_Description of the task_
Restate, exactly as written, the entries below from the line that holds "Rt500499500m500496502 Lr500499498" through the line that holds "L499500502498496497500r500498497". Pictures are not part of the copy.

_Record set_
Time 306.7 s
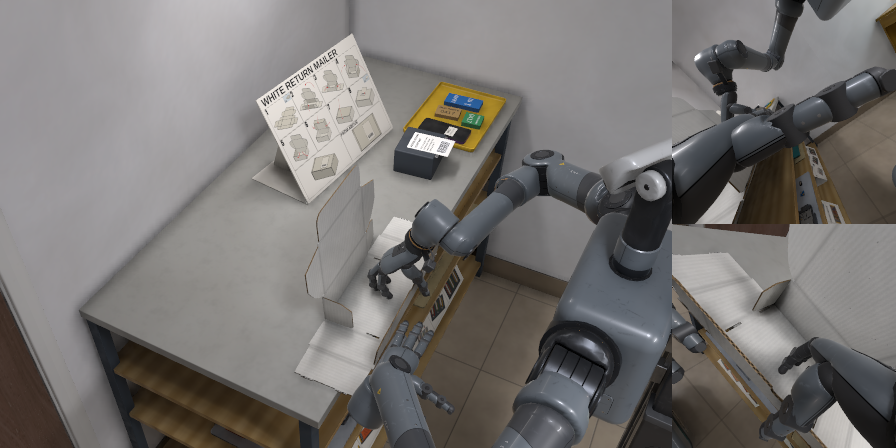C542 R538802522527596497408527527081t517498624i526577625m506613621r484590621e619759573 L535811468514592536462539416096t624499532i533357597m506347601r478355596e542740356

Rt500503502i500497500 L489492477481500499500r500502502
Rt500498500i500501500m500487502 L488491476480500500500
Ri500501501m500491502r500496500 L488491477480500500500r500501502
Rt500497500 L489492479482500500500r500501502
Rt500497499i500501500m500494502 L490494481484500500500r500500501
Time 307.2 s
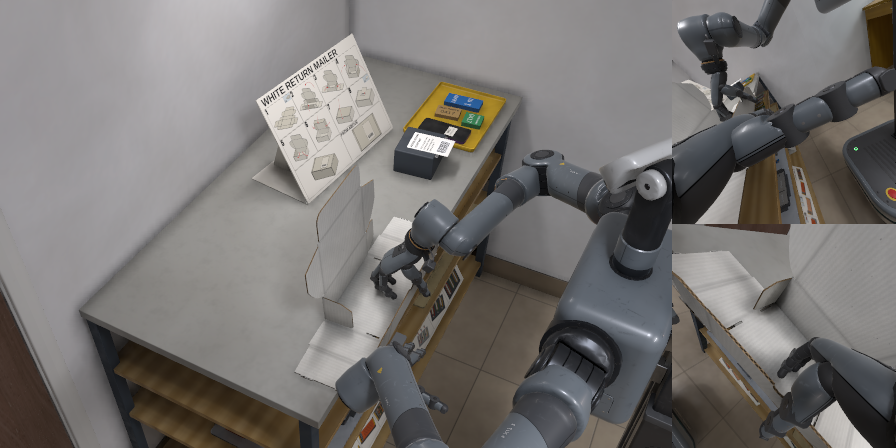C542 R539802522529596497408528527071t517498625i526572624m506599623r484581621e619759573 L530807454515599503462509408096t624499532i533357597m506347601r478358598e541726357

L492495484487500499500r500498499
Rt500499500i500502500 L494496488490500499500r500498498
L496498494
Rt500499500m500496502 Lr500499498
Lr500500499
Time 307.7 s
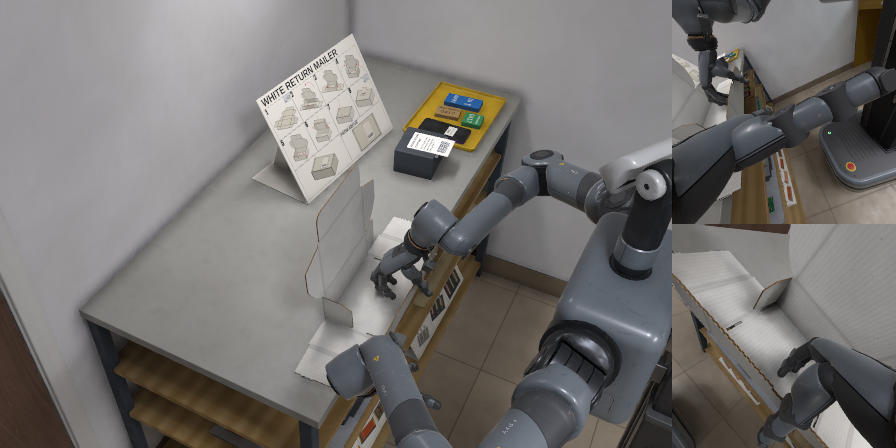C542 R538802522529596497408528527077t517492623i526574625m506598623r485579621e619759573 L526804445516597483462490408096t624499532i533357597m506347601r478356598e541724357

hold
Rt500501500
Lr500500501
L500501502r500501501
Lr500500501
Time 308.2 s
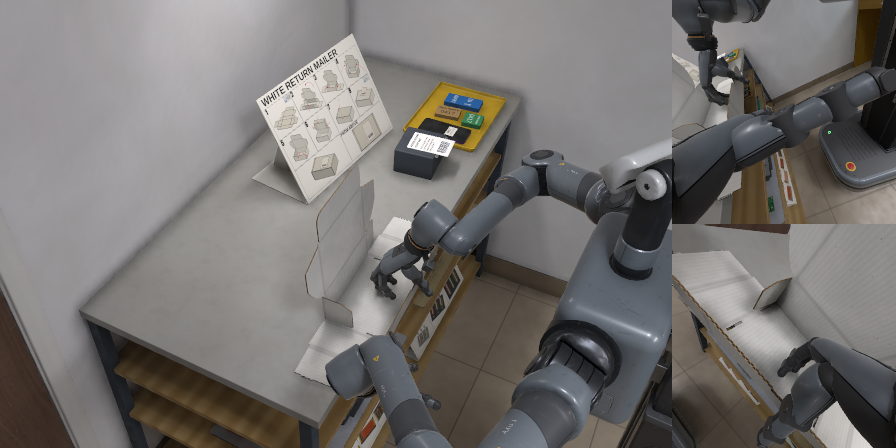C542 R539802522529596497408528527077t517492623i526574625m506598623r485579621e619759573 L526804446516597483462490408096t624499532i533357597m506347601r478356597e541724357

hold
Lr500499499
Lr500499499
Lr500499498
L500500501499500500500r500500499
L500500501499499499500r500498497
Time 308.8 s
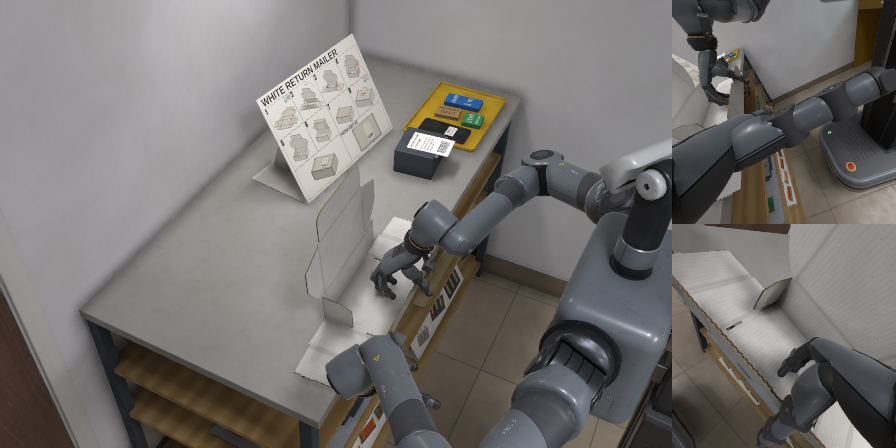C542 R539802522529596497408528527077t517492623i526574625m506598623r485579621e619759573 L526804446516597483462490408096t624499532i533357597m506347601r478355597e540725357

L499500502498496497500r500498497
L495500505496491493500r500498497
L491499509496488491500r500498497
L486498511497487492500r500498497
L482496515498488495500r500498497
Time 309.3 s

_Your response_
Rt500499500m500496502 Lr500499498
Lr500500499
Time 307.7 s
C542 R538802522529596497408528527077t517492623i526574625m506598623r485579621e619759573 L526804445516597483462490408096t624499532i533357597m506347601r478356598e541724357

hold
Rt500501500
Lr500500501
L500501502r500501501
Lr500500501
Time 308.2 s
C542 R539802522529596497408528527077t517492623i526574625m506598623r485579621e619759573 L526804446516597483462490408096t624499532i533357597m506347601r478356597e541724357

hold
Lr500499499
Lr500499499
Lr500499498
L500500501499500500500r500500499
L500500501499499499500r500498497
Time 308.8 s
C542 R539802522529596497408528527077t517492623i526574625m506598623r485579621e619759573 L526804446516597483462490408096t624499532i533357597m506347601r478355597e540725357

L499500502498496497500r500498497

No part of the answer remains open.